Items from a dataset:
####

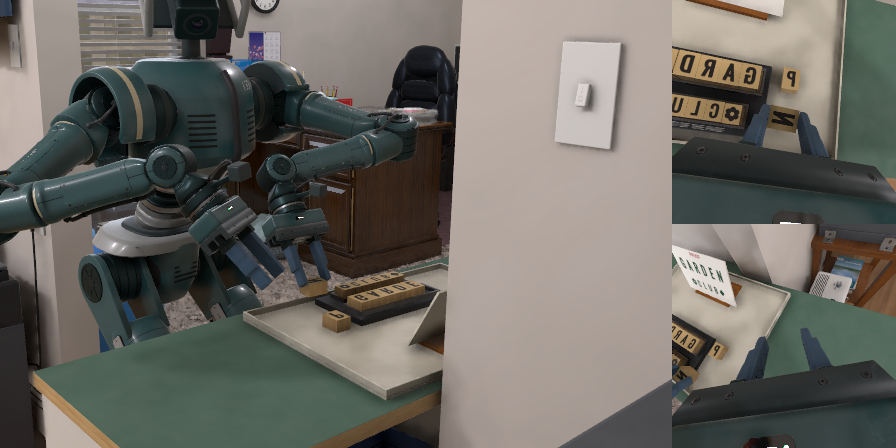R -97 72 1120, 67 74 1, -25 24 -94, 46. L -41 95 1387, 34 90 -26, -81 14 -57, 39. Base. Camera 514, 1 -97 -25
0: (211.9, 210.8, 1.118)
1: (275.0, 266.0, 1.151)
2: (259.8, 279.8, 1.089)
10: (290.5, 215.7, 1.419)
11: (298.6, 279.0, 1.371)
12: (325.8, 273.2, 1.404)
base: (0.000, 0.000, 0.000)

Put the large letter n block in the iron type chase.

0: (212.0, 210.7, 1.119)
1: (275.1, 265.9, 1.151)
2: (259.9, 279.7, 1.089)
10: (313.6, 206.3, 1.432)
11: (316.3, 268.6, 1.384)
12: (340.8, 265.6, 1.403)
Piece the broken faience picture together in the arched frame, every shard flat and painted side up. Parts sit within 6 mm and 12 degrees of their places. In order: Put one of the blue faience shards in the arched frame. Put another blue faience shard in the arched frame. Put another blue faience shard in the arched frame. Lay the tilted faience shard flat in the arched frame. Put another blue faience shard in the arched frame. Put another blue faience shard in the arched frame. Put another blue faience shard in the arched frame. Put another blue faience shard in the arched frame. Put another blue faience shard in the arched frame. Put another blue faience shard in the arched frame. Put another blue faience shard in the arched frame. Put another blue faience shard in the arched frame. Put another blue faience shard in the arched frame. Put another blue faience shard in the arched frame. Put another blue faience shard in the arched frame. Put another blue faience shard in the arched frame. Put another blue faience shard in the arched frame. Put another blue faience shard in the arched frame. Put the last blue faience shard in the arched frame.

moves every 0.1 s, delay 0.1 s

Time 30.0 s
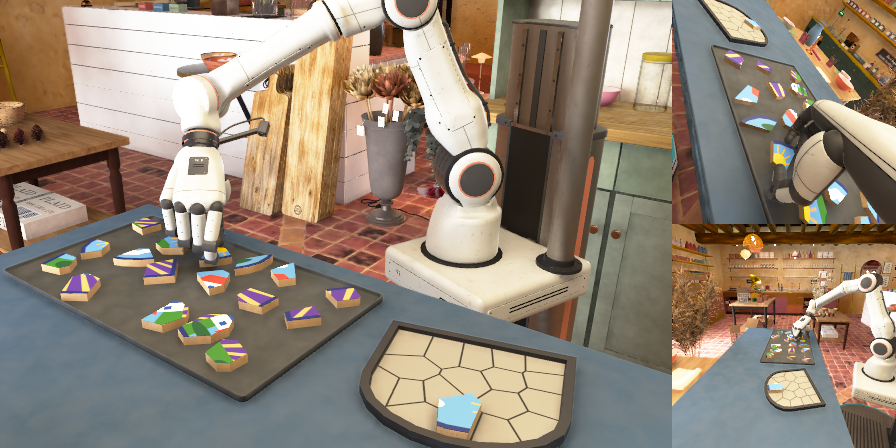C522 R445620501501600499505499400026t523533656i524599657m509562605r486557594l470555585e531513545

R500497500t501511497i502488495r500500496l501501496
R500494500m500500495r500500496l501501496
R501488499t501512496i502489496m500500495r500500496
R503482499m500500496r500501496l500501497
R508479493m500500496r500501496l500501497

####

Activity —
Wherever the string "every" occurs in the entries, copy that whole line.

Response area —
Piece the broken faience picture together in the arched frame, every shard flat and painted side up. Parts sit within 6 mm and 12 degrees of their places. In order: Put one of the blue faience shards in the arched frame. Put another blue faience shard in the arched frame. Put another blue faience shard in the arched frame. Lay the tilted faience shard flat in the arched frame. Put another blue faience shard in the arched frame. Put another blue faience shard in the arched frame. Put another blue faience shard in the arched frame. Put another blue faience shard in the arched frame. Put another blue faience shard in the arched frame. Put another blue faience shard in the arched frame. Put another blue faience shard in the arched frame. Put another blue faience shard in the arched frame. Put another blue faience shard in the arched frame. Put another blue faience shard in the arched frame. Put another blue faience shard in the arched frame. Put another blue faience shard in the arched frame. Put another blue faience shard in the arched frame. Put another blue faience shard in the arched frame. Put the last blue faience shard in the arched frame.
moves every 0.1 s, delay 0.1 s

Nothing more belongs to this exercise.